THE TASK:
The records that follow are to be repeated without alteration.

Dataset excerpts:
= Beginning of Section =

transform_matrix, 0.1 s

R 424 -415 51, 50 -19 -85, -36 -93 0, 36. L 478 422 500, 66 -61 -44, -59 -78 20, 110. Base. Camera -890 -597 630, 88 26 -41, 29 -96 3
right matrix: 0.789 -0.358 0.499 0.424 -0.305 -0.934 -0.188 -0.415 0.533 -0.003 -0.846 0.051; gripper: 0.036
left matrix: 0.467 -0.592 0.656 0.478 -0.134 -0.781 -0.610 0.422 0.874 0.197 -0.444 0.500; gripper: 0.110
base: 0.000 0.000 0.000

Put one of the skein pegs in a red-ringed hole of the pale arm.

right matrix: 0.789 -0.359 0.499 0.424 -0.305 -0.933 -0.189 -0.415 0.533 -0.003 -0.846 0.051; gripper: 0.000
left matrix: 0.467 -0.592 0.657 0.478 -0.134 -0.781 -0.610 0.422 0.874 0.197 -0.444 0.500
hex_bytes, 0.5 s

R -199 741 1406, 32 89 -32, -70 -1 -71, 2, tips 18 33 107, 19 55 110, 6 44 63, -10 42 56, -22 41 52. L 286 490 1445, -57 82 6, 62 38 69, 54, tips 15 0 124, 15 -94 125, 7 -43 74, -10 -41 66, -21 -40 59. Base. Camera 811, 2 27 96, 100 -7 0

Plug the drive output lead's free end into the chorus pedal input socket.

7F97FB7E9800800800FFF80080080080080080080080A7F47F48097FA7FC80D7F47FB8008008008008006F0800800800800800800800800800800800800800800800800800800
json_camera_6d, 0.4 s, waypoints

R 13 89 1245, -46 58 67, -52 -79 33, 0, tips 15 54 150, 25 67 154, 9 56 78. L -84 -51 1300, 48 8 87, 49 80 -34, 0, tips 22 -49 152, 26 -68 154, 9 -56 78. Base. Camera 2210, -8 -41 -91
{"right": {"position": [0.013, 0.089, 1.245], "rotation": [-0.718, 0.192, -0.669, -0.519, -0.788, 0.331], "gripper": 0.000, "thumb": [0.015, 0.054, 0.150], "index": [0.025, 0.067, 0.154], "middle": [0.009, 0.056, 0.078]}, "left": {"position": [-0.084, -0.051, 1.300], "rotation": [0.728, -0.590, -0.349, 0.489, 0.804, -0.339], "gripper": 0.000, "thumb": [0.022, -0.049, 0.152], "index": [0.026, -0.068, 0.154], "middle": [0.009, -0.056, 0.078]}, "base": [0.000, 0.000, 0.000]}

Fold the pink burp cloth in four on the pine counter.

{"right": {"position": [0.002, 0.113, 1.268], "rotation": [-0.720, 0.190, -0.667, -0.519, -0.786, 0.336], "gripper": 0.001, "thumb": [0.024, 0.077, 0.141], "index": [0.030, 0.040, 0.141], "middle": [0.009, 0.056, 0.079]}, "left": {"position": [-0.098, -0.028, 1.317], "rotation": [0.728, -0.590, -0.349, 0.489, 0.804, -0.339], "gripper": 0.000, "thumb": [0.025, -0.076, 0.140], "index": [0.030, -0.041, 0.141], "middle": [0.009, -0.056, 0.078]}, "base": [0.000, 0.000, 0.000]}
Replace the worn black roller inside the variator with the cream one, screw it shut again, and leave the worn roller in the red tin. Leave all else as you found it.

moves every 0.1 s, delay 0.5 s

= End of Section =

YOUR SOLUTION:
transform_matrix, 0.1 s

R 424 -415 51, 50 -19 -85, -36 -93 0, 36. L 478 422 500, 66 -61 -44, -59 -78 20, 110. Base. Camera -890 -597 630, 88 26 -41, 29 -96 3
right matrix: 0.789 -0.358 0.499 0.424 -0.305 -0.934 -0.188 -0.415 0.533 -0.003 -0.846 0.051; gripper: 0.036
left matrix: 0.467 -0.592 0.656 0.478 -0.134 -0.781 -0.610 0.422 0.874 0.197 -0.444 0.500; gripper: 0.110
base: 0.000 0.000 0.000

Put one of the skein pegs in a red-ringed hole of the pale arm.

right matrix: 0.789 -0.359 0.499 0.424 -0.305 -0.933 -0.189 -0.415 0.533 -0.003 -0.846 0.051; gripper: 0.000
left matrix: 0.467 -0.592 0.657 0.478 -0.134 -0.781 -0.610 0.422 0.874 0.197 -0.444 0.500
hex_bytes, 0.5 s

R -199 741 1406, 32 89 -32, -70 -1 -71, 2, tips 18 33 107, 19 55 110, 6 44 63, -10 42 56, -22 41 52. L 286 490 1445, -57 82 6, 62 38 69, 54, tips 15 0 124, 15 -94 125, 7 -43 74, -10 -41 66, -21 -40 59. Base. Camera 811, 2 27 96, 100 -7 0

Plug the drive output lead's free end into the chorus pedal input socket.

7F97FB7E9800800800FFF80080080080080080080080A7F47F48097FA7FC80D7F47FB8008008008008006F0800800800800800800800800800800800800800800800800800800
json_camera_6d, 0.4 s, waypoints

R 13 89 1245, -46 58 67, -52 -79 33, 0, tips 15 54 150, 25 67 154, 9 56 78. L -84 -51 1300, 48 8 87, 49 80 -34, 0, tips 22 -49 152, 26 -68 154, 9 -56 78. Base. Camera 2210, -8 -41 -91
{"right": {"position": [0.013, 0.089, 1.245], "rotation": [-0.718, 0.192, -0.669, -0.519, -0.788, 0.331], "gripper": 0.000, "thumb": [0.015, 0.054, 0.150], "index": [0.025, 0.067, 0.154], "middle": [0.009, 0.056, 0.078]}, "left": {"position": [-0.084, -0.051, 1.300], "rotation": [0.728, -0.590, -0.349, 0.489, 0.804, -0.339], "gripper": 0.000, "thumb": [0.022, -0.049, 0.152], "index": [0.026, -0.068, 0.154], "middle": [0.009, -0.056, 0.078]}, "base": [0.000, 0.000, 0.000]}

Fold the pink burp cloth in four on the pine counter.

{"right": {"position": [0.002, 0.113, 1.268], "rotation": [-0.720, 0.190, -0.667, -0.519, -0.786, 0.336], "gripper": 0.001, "thumb": [0.024, 0.077, 0.141], "index": [0.030, 0.040, 0.141], "middle": [0.009, 0.056, 0.079]}, "left": {"position": [-0.098, -0.028, 1.317], "rotation": [0.728, -0.590, -0.349, 0.489, 0.804, -0.339], "gripper": 0.000, "thumb": [0.025, -0.076, 0.140], "index": [0.030, -0.041, 0.141], "middle": [0.009, -0.056, 0.078]}, "base": [0.000, 0.000, 0.000]}
Replace the worn black roller inside the variator with the cream one, screw it shut again, and leave the worn roller in the red tin. Leave all else as you found it.

moves every 0.1 s, delay 0.5 s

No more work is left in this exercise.